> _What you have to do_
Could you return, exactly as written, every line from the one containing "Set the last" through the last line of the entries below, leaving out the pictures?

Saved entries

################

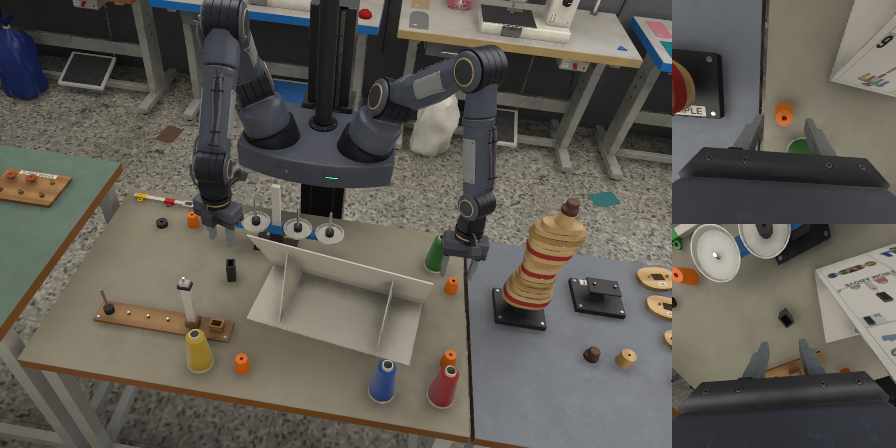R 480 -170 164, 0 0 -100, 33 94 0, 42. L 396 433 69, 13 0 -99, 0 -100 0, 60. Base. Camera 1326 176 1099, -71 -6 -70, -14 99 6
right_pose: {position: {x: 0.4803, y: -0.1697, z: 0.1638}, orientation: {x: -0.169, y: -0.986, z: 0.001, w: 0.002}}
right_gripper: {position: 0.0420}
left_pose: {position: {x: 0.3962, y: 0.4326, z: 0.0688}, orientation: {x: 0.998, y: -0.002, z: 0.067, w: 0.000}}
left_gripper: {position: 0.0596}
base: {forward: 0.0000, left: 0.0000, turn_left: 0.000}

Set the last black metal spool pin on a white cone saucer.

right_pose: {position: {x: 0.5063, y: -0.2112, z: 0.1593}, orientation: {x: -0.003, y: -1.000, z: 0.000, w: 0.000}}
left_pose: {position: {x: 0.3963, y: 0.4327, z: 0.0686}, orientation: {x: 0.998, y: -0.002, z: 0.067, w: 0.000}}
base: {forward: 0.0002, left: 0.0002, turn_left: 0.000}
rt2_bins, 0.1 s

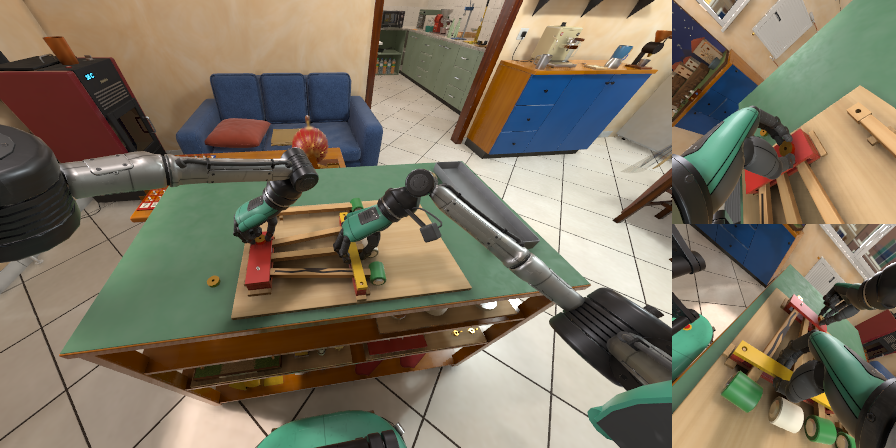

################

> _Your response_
Set the last black metal spool pin on a white cone saucer.

right_pose: {position: {x: 0.5063, y: -0.2112, z: 0.1593}, orientation: {x: -0.003, y: -1.000, z: 0.000, w: 0.000}}
left_pose: {position: {x: 0.3963, y: 0.4327, z: 0.0686}, orientation: {x: 0.998, y: -0.002, z: 0.067, w: 0.000}}
base: {forward: 0.0002, left: 0.0002, turn_left: 0.000}
rt2_bins, 0.1 s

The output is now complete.